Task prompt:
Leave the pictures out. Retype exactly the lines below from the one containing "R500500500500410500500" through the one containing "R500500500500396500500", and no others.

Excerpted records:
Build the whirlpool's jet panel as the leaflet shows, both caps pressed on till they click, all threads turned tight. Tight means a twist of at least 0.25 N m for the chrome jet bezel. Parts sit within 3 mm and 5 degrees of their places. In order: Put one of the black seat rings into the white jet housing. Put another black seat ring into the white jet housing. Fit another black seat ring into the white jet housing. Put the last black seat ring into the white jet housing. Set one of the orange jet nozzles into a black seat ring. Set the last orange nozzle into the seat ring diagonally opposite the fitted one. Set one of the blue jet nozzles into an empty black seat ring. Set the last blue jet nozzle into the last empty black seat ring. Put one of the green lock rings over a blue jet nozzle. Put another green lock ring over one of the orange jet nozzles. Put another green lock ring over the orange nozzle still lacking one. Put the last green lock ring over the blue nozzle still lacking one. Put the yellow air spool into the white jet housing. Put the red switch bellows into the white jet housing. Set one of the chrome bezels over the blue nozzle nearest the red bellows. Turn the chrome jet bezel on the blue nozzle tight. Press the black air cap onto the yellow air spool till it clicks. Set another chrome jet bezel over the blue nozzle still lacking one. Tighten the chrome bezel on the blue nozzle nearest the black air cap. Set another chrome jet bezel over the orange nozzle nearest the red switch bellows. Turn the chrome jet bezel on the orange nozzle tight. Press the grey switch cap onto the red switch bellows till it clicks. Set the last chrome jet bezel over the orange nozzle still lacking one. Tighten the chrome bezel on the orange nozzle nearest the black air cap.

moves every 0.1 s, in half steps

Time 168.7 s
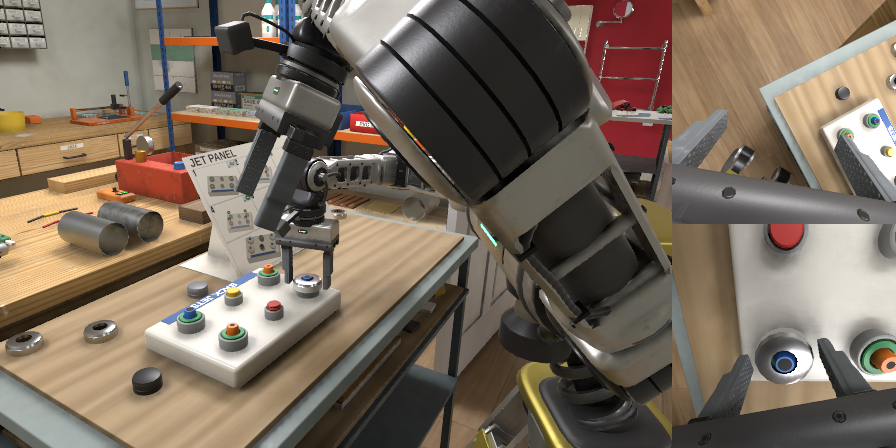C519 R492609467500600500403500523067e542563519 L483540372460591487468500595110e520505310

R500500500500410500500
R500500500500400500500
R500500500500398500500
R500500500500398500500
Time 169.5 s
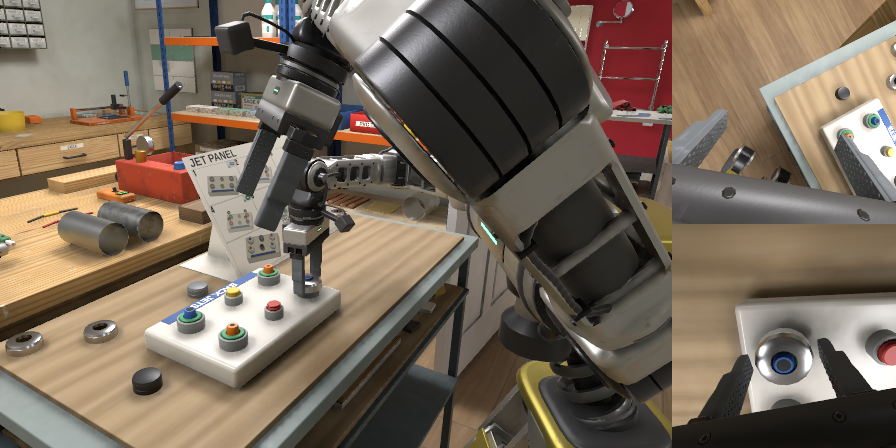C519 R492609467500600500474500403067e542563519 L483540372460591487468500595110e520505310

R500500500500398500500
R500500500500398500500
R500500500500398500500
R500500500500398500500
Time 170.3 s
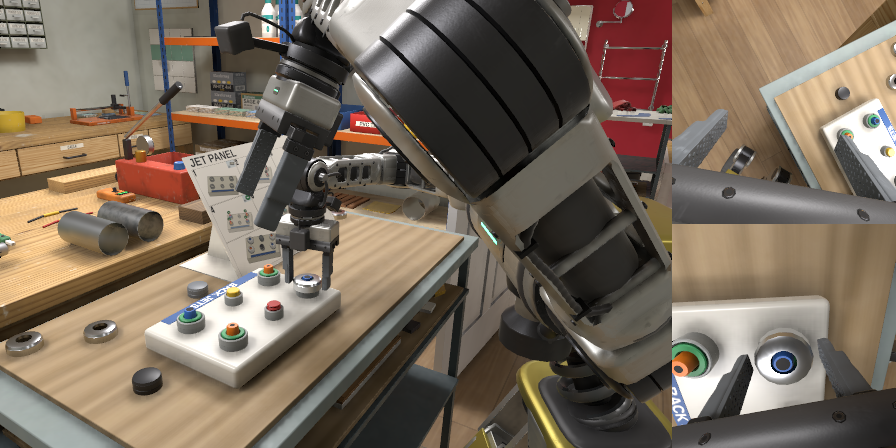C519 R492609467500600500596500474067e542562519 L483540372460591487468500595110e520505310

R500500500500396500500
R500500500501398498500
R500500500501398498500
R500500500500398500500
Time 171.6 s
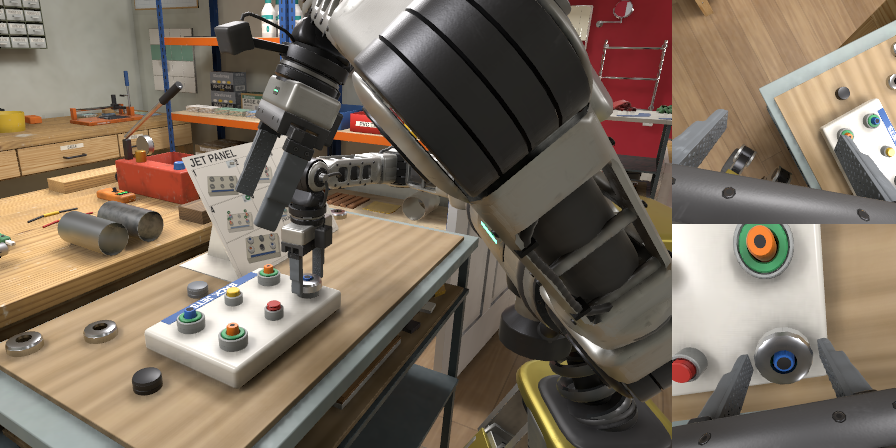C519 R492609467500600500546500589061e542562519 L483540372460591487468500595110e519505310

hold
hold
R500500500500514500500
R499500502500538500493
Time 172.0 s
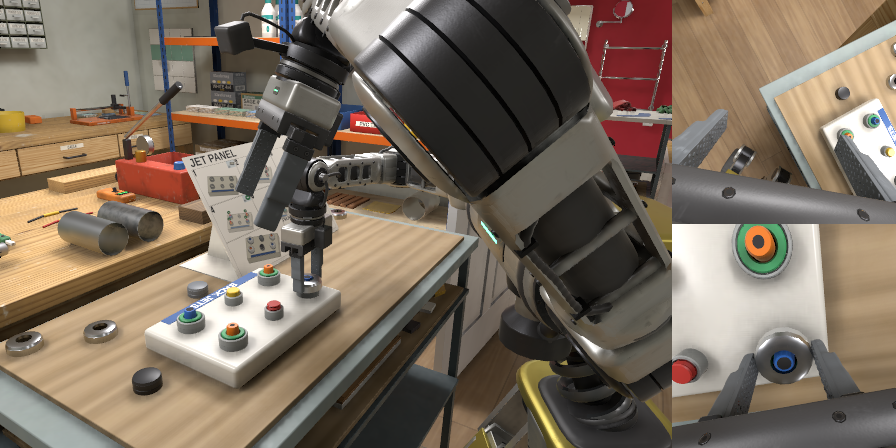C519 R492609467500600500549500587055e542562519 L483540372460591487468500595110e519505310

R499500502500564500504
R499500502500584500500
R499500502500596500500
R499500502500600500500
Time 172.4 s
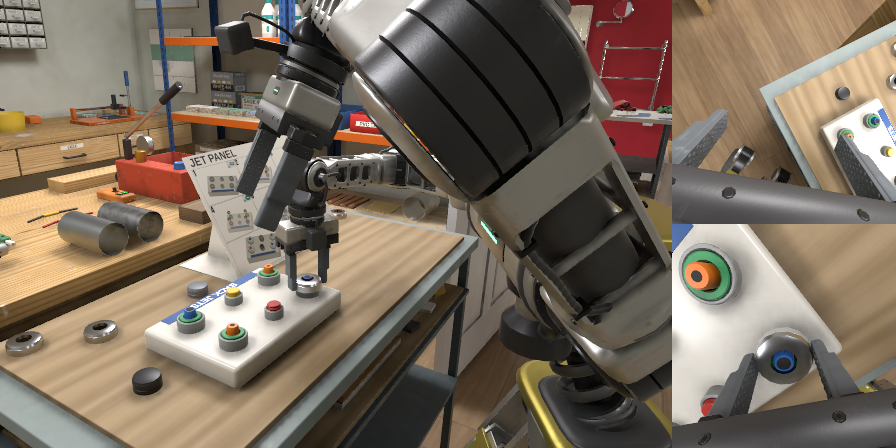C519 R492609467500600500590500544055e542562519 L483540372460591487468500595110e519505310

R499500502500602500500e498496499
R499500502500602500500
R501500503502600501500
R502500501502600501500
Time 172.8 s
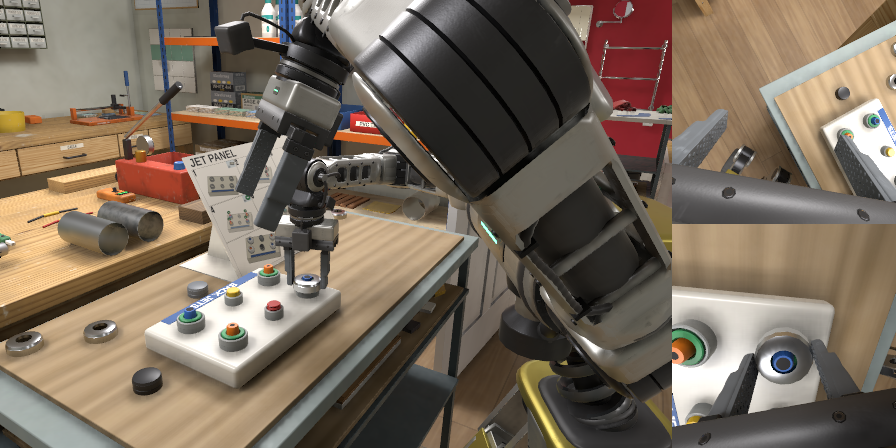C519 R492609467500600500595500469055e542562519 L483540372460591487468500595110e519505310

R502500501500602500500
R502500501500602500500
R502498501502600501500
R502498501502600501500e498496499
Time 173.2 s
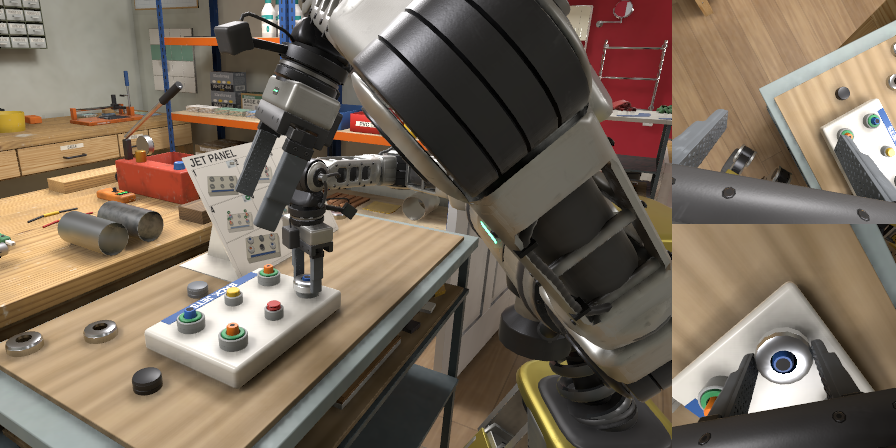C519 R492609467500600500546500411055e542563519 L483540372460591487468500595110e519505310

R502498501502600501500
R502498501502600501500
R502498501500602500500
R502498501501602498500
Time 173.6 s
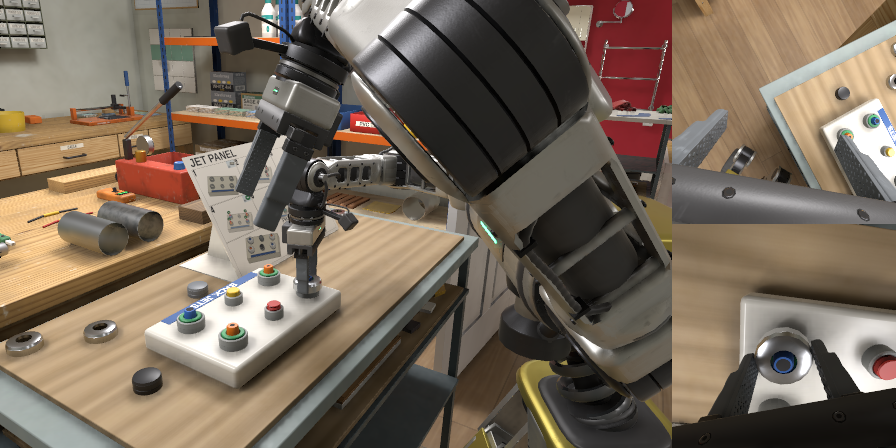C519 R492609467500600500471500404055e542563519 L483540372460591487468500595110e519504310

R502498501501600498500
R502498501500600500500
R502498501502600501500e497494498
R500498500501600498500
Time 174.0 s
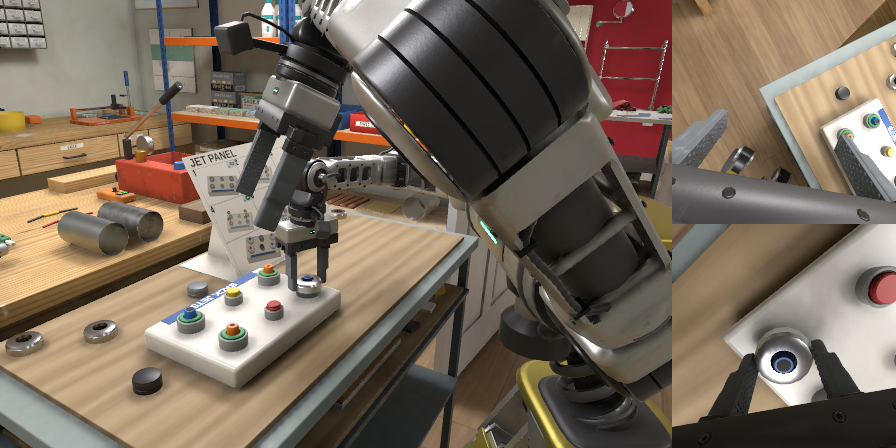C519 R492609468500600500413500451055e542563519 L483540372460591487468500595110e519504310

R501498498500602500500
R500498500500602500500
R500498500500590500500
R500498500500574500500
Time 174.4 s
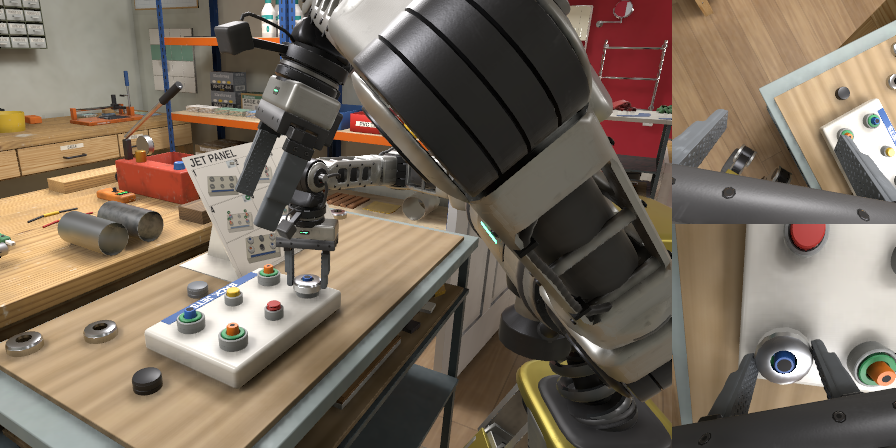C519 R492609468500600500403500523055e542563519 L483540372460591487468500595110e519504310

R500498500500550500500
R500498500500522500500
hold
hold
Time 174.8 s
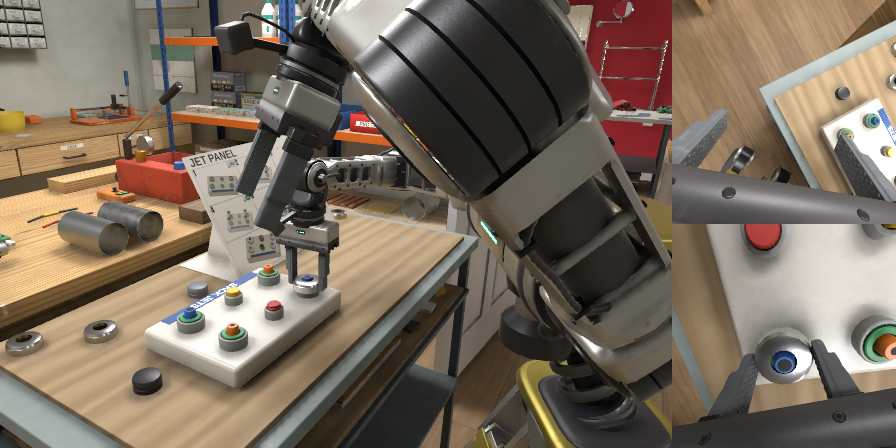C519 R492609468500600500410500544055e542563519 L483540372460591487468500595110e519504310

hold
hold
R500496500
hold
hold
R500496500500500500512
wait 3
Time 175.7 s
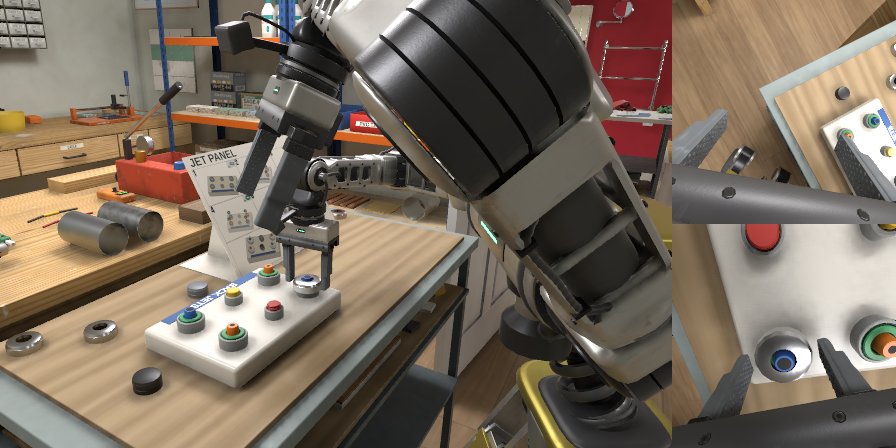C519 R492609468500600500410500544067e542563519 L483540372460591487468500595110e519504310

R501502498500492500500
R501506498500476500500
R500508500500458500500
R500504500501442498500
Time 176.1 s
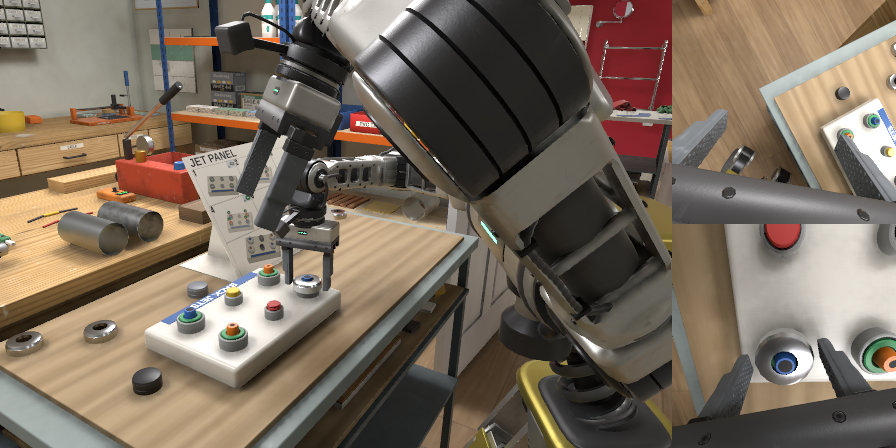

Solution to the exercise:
R500500500500410500500
R500500500500400500500
R500500500500398500500
R500500500500398500500
Time 169.5 s
C519 R492609467500600500474500403067e542563519 L483540372460591487468500595110e520505310

R500500500500398500500
R500500500500398500500
R500500500500398500500
R500500500500398500500
Time 170.3 s
C519 R492609467500600500596500474067e542562519 L483540372460591487468500595110e520505310

R500500500500396500500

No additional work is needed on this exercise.